No reason was stated there for the power test using almost-all-overflowing input; it may have been copied from the division test.

No idea off the top of my head.

pandas doesn't have an obviously documented policy on integer overflow

I don't think this is non-obviously documented either, so "policy" is probably too strong a word. In general we'd rather raise than silently give incorrect results. What constitutes "incorrect" depends on if the user is expected modular arithmetic. My rule of thumb is that with signed int64 they are not, and with other integer dtypes they plausibly could be. That may just be me though.

What constitutes "incorrect" depends on if the user is expected modular arithmetic. My rule of thumb is that with signed int64 they are not, and with other integer dtypes they plausibly could be. That may just be me though.

The C (and numpy?) policy is that unsigned ints must wrap (modular arithmetic) but signed ints (of any width) can do anything.

Is that an implied policy that column-by-column and whole-DataFrame results must always be the same

Yes, these should always match.

Does that mean that while signed ints can do anything on overflow, they must do the same thing in both cases, and hence that we can't use numexpr where its overflow behaviour doesn't match plain pandas? If so, we can't use numexpr for int ** int. (This didn't come up before because numexpr int ** int used to explicitly fail (in all cases) due to bug pydata/numexpr#434.)

I don't know whether the other operators currently follow this rule: this test only tests overflowing input for pow, and I don't know what either numexpr or plain pandas do on overflow of other operations.

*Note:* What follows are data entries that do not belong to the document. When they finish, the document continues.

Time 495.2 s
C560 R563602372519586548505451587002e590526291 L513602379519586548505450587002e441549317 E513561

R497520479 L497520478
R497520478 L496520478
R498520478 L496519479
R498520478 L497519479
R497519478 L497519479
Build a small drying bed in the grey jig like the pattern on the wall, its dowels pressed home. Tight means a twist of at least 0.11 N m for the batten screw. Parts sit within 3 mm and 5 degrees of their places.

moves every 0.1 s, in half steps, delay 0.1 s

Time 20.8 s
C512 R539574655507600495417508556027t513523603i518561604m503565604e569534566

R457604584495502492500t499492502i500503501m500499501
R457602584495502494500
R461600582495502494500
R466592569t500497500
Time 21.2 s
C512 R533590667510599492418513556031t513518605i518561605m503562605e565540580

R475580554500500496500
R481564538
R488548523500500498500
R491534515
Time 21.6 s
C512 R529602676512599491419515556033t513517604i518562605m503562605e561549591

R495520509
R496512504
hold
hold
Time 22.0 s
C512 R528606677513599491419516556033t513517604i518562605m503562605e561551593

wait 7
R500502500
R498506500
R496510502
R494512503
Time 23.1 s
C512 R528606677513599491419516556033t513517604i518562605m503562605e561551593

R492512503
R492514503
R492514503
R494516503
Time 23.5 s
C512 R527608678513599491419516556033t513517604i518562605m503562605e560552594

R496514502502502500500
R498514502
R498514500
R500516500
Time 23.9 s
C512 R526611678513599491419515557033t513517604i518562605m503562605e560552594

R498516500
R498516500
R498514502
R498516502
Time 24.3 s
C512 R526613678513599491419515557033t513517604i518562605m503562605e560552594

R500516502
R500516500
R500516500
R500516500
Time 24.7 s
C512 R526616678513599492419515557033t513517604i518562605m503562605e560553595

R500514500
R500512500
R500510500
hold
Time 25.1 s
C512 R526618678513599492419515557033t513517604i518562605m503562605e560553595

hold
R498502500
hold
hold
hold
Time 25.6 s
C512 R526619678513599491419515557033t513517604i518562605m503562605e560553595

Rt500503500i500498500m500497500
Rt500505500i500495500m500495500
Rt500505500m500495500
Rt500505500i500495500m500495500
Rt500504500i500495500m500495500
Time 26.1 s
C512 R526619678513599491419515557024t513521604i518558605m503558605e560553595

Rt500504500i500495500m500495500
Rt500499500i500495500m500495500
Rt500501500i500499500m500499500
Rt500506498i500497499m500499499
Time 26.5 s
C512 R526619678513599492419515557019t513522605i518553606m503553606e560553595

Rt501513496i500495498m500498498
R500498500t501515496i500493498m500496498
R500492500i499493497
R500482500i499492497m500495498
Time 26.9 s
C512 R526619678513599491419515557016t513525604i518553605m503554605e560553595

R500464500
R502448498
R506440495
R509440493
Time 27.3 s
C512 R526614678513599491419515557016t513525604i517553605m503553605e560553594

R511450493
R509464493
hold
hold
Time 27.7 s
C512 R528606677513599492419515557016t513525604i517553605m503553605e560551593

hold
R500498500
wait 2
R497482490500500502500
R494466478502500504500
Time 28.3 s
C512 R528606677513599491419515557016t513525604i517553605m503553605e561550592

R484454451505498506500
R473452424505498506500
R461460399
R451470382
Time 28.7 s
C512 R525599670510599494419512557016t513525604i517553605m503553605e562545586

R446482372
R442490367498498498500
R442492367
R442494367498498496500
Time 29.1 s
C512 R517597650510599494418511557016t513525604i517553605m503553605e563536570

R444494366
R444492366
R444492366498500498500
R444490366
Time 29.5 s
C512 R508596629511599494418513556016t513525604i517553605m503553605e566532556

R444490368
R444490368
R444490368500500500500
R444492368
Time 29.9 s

The non-pow operators (at least add, sub, mul) have wraparound overflow in numexpr and hence don't have this issue - it seems only pow gives -2**63 on overflow.

It looks like the reason that pow is different from the other numexpr operators is that it's implemented by casting to double and back.

The first part of this is an attempt to stop using it, but it does both more and less than we actually want: it disables numexpr pow in all dtypes (not just ints), but only in plain operators (not .eval()).